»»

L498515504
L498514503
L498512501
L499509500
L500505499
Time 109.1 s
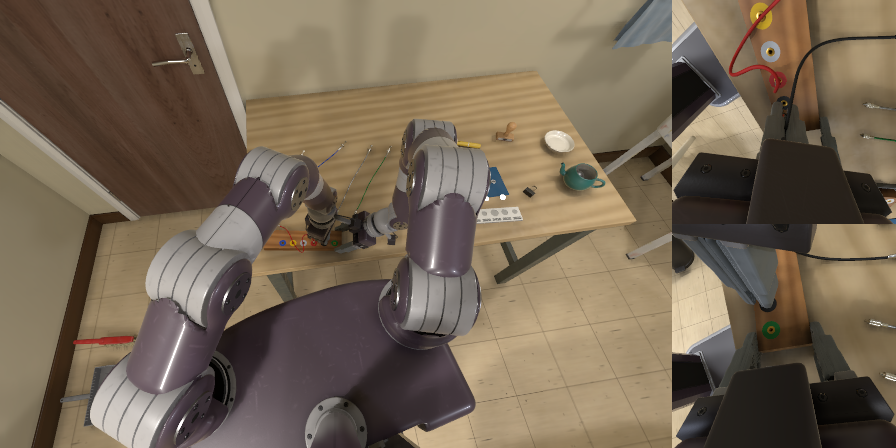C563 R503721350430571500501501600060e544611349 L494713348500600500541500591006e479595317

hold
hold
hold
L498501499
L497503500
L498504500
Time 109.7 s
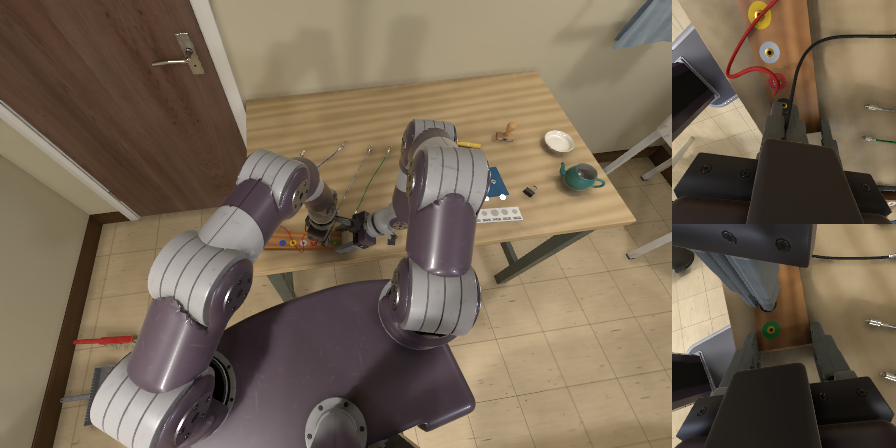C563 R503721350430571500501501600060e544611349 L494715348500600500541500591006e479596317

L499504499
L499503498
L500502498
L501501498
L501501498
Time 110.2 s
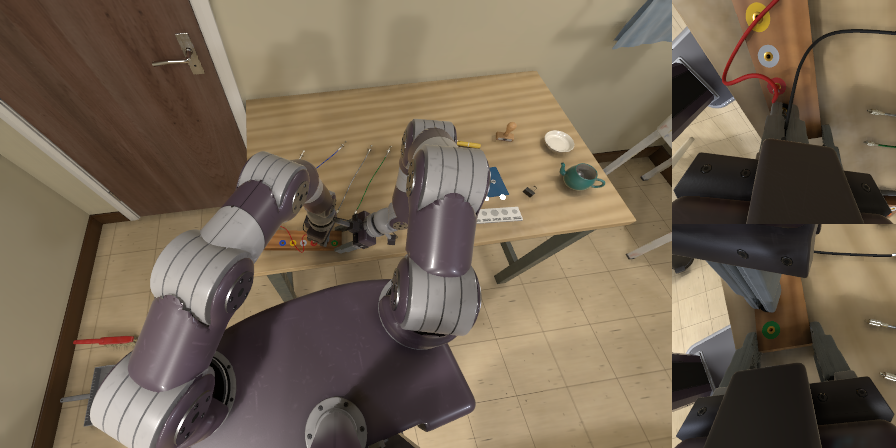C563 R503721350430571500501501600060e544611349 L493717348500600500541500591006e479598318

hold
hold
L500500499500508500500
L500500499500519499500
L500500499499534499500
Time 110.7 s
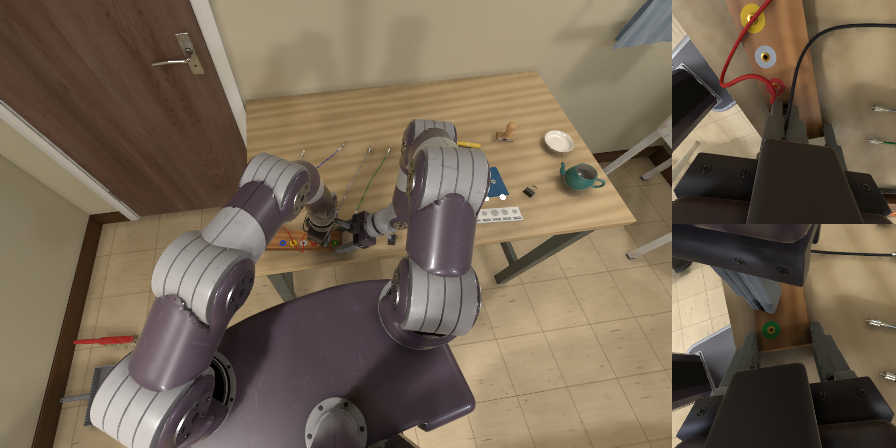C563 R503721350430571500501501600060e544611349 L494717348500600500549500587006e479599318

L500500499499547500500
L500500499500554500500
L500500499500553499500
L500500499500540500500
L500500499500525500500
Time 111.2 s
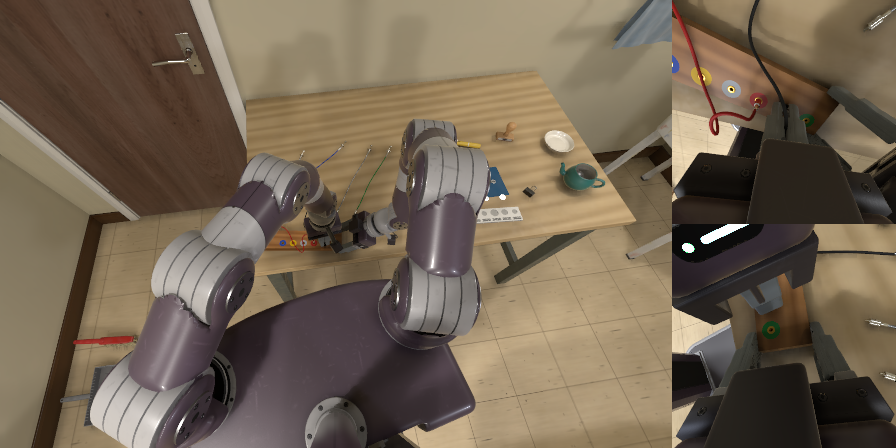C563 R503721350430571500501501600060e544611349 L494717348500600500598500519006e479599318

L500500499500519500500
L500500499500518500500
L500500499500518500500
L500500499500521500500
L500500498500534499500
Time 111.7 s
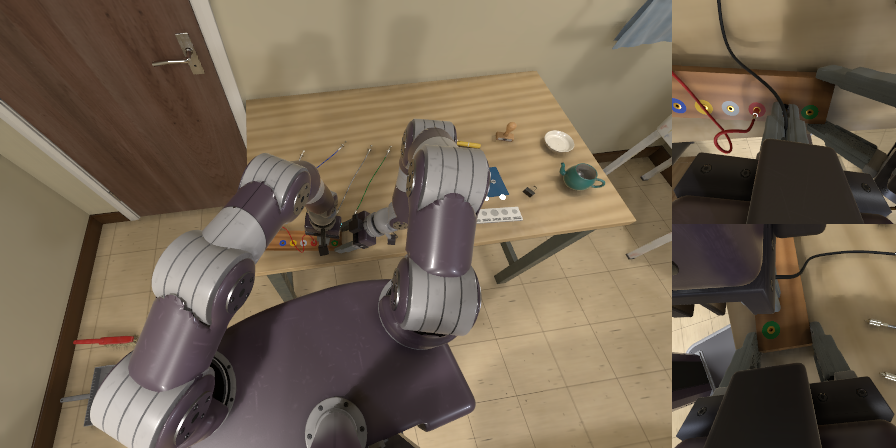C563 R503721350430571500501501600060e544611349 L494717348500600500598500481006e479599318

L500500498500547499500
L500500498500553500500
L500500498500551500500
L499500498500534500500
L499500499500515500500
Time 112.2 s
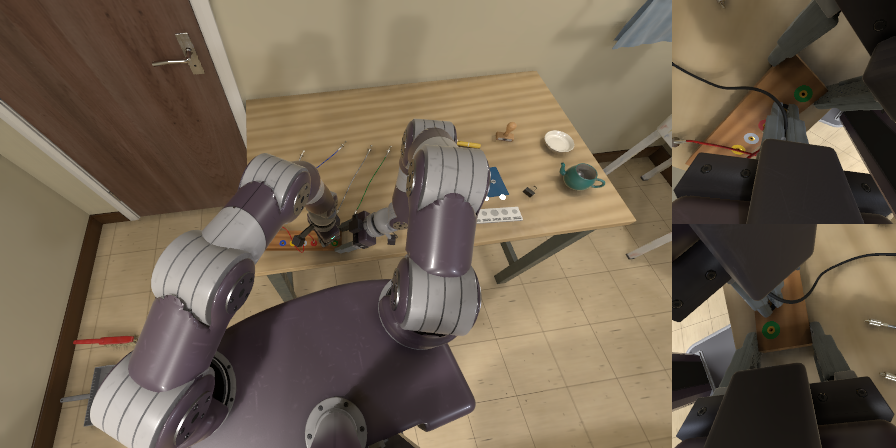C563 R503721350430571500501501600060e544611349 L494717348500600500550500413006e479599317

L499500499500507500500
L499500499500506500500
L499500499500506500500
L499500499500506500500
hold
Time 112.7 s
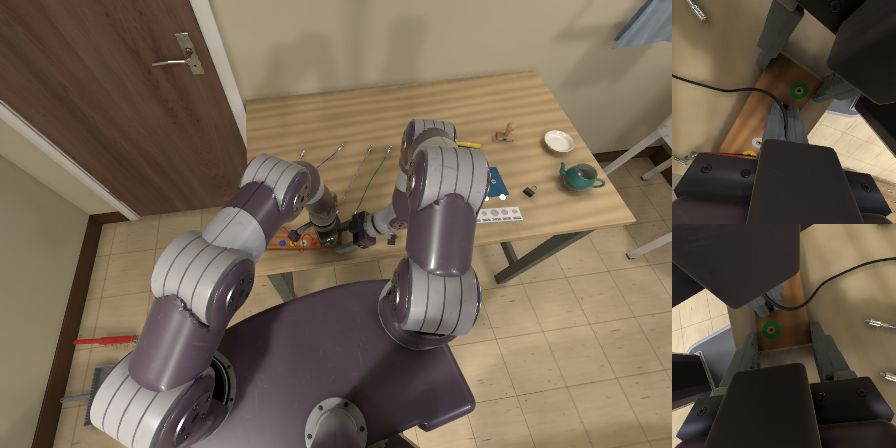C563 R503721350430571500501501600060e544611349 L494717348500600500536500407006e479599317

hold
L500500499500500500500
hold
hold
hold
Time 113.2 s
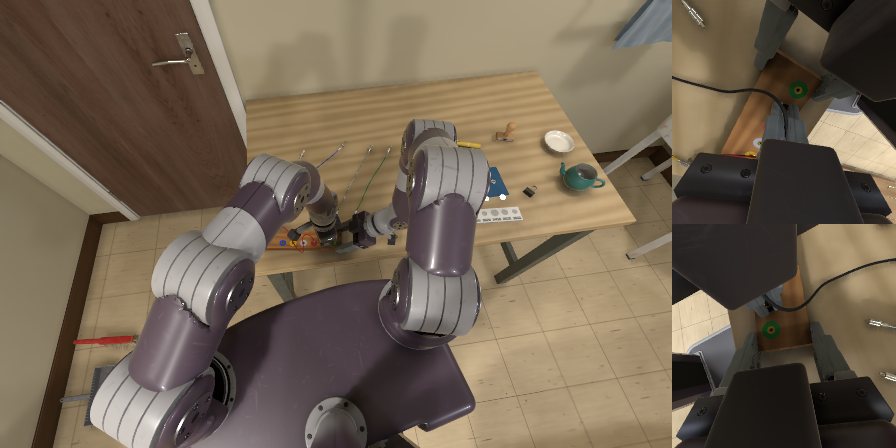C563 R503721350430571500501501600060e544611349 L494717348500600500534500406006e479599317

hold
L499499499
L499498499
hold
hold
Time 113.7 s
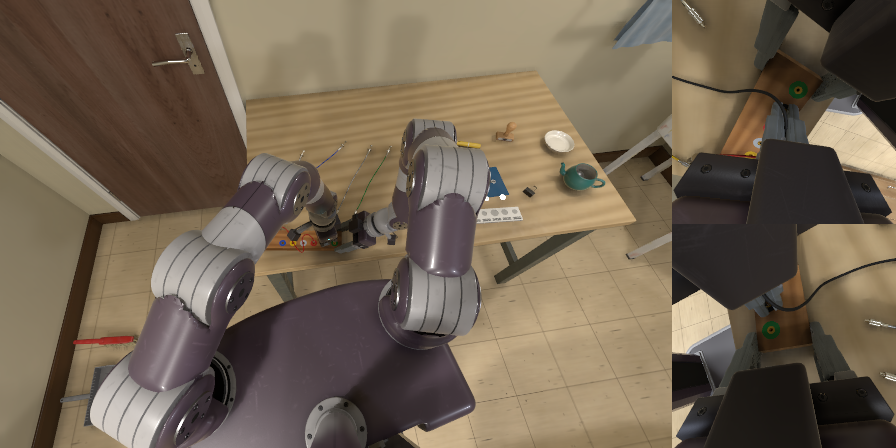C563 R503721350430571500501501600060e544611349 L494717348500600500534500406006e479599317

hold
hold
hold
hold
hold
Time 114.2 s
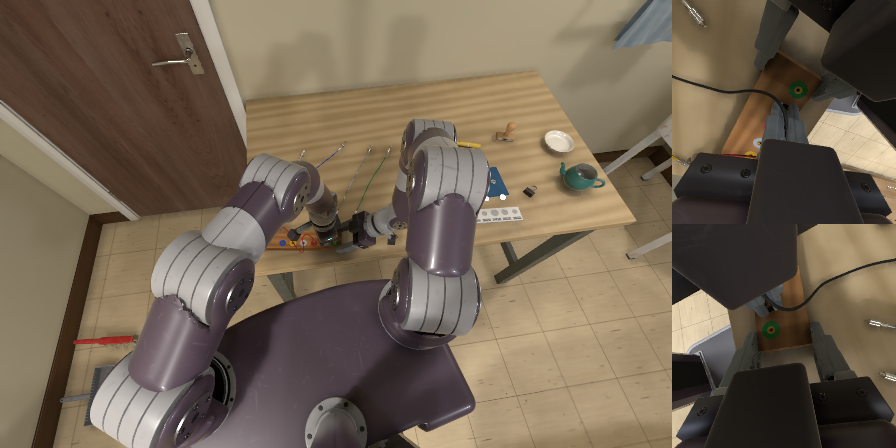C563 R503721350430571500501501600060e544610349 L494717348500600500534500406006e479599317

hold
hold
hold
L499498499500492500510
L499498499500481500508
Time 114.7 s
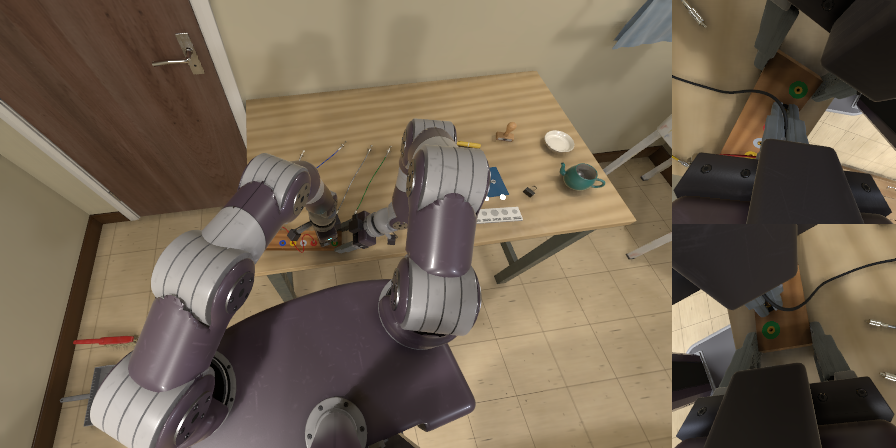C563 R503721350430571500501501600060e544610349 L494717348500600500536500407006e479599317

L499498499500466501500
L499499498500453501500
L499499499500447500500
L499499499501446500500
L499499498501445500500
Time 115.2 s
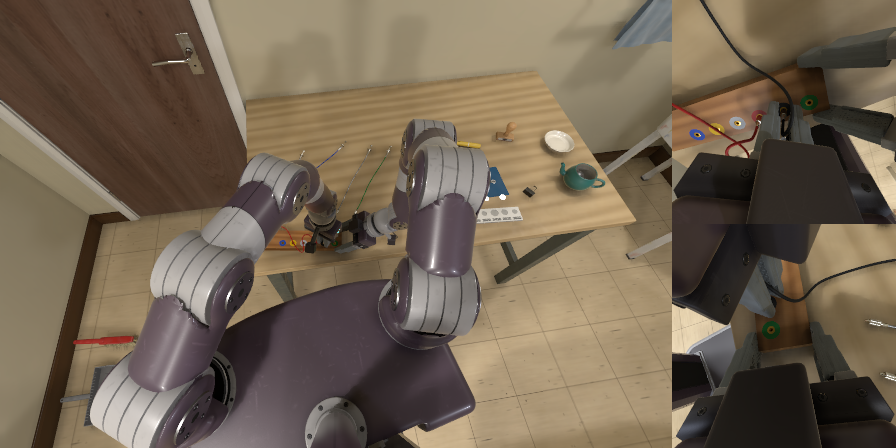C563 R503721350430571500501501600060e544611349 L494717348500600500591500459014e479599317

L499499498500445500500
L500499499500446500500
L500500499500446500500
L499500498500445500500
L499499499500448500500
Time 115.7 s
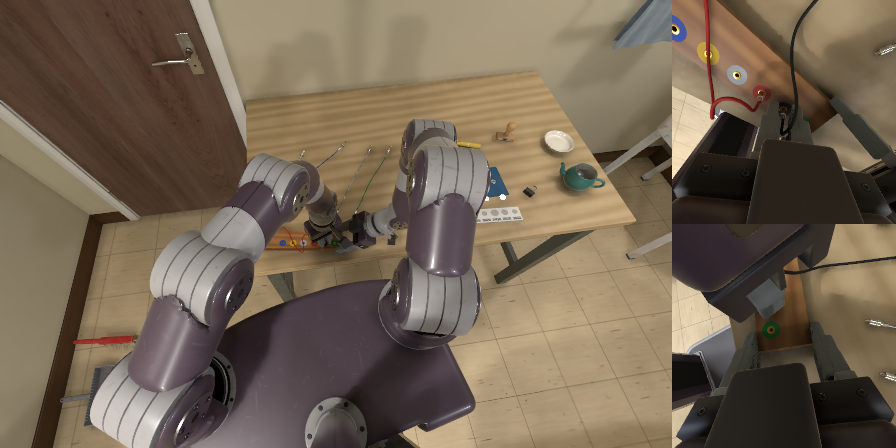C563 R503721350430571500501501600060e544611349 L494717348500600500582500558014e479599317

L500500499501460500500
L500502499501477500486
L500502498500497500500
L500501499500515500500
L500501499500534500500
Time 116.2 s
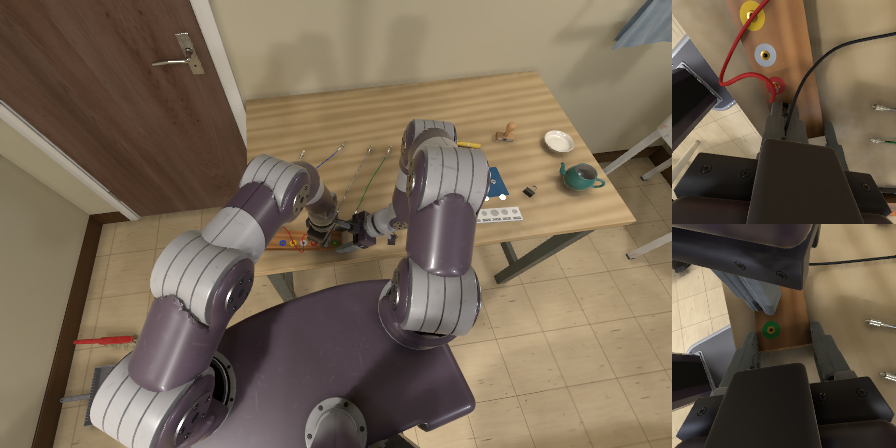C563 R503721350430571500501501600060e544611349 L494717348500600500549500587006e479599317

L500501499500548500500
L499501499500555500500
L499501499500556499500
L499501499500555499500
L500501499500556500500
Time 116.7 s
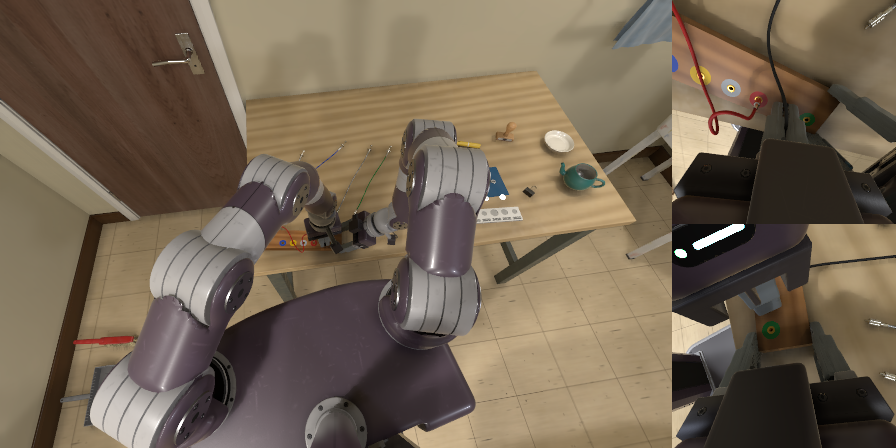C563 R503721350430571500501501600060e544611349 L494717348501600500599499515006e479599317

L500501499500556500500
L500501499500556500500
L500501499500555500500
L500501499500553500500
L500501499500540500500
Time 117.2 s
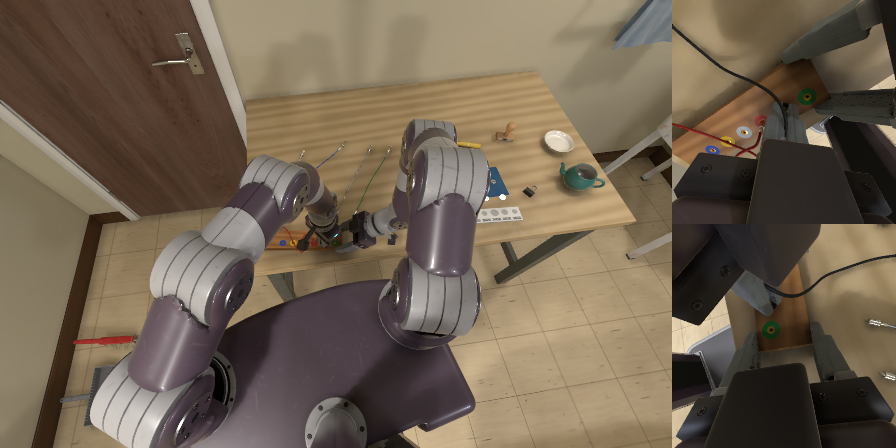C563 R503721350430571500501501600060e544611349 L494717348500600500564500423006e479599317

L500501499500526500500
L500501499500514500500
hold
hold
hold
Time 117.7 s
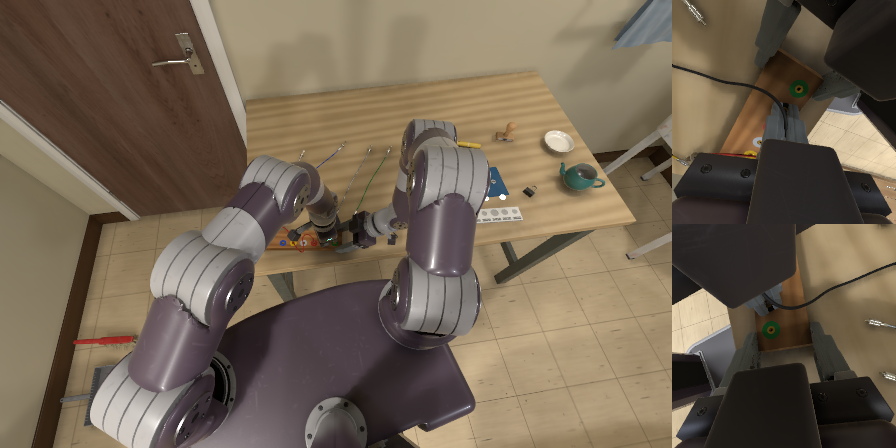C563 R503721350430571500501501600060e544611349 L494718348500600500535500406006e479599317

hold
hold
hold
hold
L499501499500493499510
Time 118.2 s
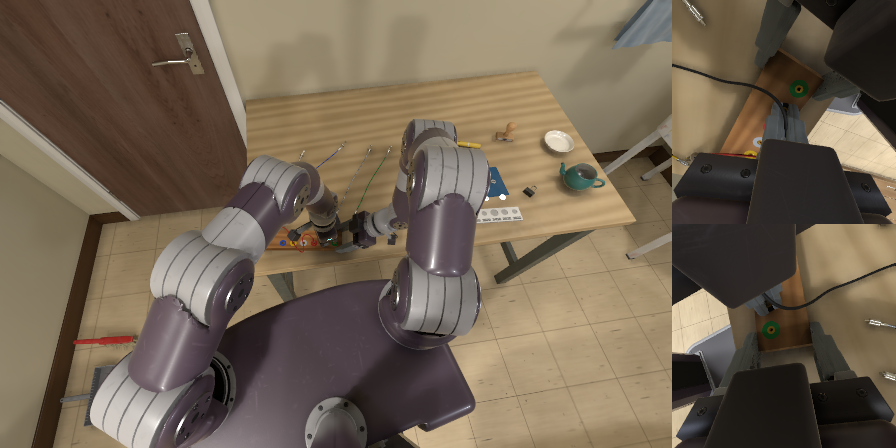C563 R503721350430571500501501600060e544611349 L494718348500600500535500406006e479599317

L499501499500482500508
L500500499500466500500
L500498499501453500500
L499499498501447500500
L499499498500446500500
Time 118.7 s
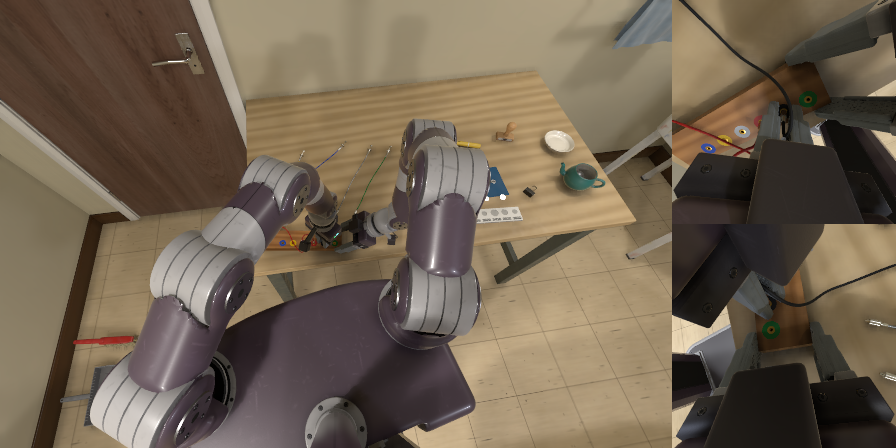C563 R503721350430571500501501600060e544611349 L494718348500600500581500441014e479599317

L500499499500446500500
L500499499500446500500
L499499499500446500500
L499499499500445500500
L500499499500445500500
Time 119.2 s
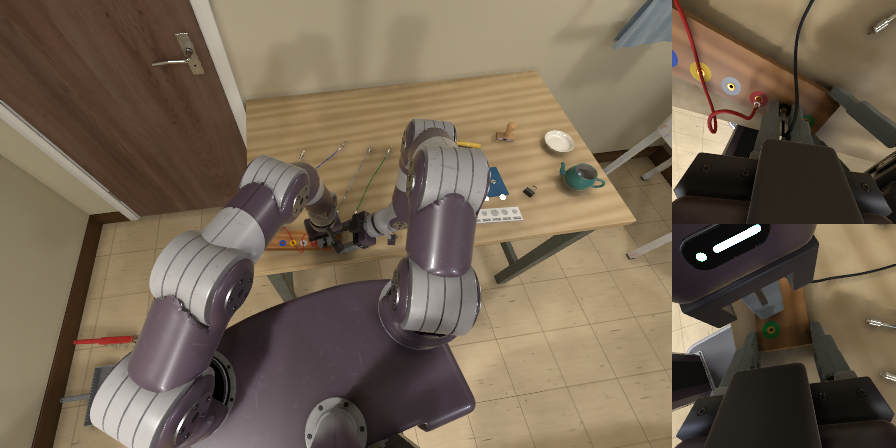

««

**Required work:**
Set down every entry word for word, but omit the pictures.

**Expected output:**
L498515504
L498514503
L498512501
L499509500
L500505499
Time 109.1 s
C563 R503721350430571500501501600060e544611349 L494713348500600500541500591006e479595317

hold
hold
hold
L498501499
L497503500
L498504500
Time 109.7 s
C563 R503721350430571500501501600060e544611349 L494715348500600500541500591006e479596317

L499504499
L499503498
L500502498
L501501498
L501501498
Time 110.2 s
C563 R503721350430571500501501600060e544611349 L493717348500600500541500591006e479598318

hold
hold
L500500499500508500500
L500500499500519499500
L500500499499534499500
Time 110.7 s
C563 R503721350430571500501501600060e544611349 L494717348500600500549500587006e479599318

L500500499499547500500
L500500499500554500500
L500500499500553499500
L500500499500540500500
L500500499500525500500
Time 111.2 s
C563 R503721350430571500501501600060e544611349 L494717348500600500598500519006e479599318

L500500499500519500500
L500500499500518500500
L500500499500518500500
L500500499500521500500
L500500498500534499500
Time 111.7 s
C563 R503721350430571500501501600060e544611349 L494717348500600500598500481006e479599318

L500500498500547499500
L500500498500553500500
L500500498500551500500
L499500498500534500500
L499500499500515500500
Time 112.2 s
C563 R503721350430571500501501600060e544611349 L494717348500600500550500413006e479599317

L499500499500507500500
L499500499500506500500
L499500499500506500500
L499500499500506500500
hold
Time 112.7 s
C563 R503721350430571500501501600060e544611349 L494717348500600500536500407006e479599317

hold
L500500499500500500500
hold
hold
hold
Time 113.2 s
C563 R503721350430571500501501600060e544611349 L494717348500600500534500406006e479599317

hold
L499499499
L499498499
hold
hold
Time 113.7 s
C563 R503721350430571500501501600060e544611349 L494717348500600500534500406006e479599317

hold
hold
hold
hold
hold
Time 114.2 s
C563 R503721350430571500501501600060e544610349 L494717348500600500534500406006e479599317

hold
hold
hold
L499498499500492500510
L499498499500481500508
Time 114.7 s
C563 R503721350430571500501501600060e544610349 L494717348500600500536500407006e479599317

L499498499500466501500
L499499498500453501500
L499499499500447500500
L499499499501446500500
L499499498501445500500
Time 115.2 s
C563 R503721350430571500501501600060e544611349 L494717348500600500591500459014e479599317

L499499498500445500500
L500499499500446500500
L500500499500446500500
L499500498500445500500
L499499499500448500500
Time 115.7 s
C563 R503721350430571500501501600060e544611349 L494717348500600500582500558014e479599317

L500500499501460500500
L500502499501477500486
L500502498500497500500
L500501499500515500500
L500501499500534500500
Time 116.2 s
C563 R503721350430571500501501600060e544611349 L494717348500600500549500587006e479599317

L500501499500548500500
L499501499500555500500
L499501499500556499500
L499501499500555499500
L500501499500556500500
Time 116.7 s
C563 R503721350430571500501501600060e544611349 L494717348501600500599499515006e479599317

L500501499500556500500
L500501499500556500500
L500501499500555500500
L500501499500553500500
L500501499500540500500
Time 117.2 s
C563 R503721350430571500501501600060e544611349 L494717348500600500564500423006e479599317

L500501499500526500500
L500501499500514500500
hold
hold
hold
Time 117.7 s
C563 R503721350430571500501501600060e544611349 L494718348500600500535500406006e479599317

hold
hold
hold
hold
L499501499500493499510
Time 118.2 s
C563 R503721350430571500501501600060e544611349 L494718348500600500535500406006e479599317

L499501499500482500508
L500500499500466500500
L500498499501453500500
L499499498501447500500
L499499498500446500500
Time 118.7 s
C563 R503721350430571500501501600060e544611349 L494718348500600500581500441014e479599317

L500499499500446500500
L500499499500446500500
L499499499500446500500
L499499499500445500500
L500499499500445500500
Time 119.2 s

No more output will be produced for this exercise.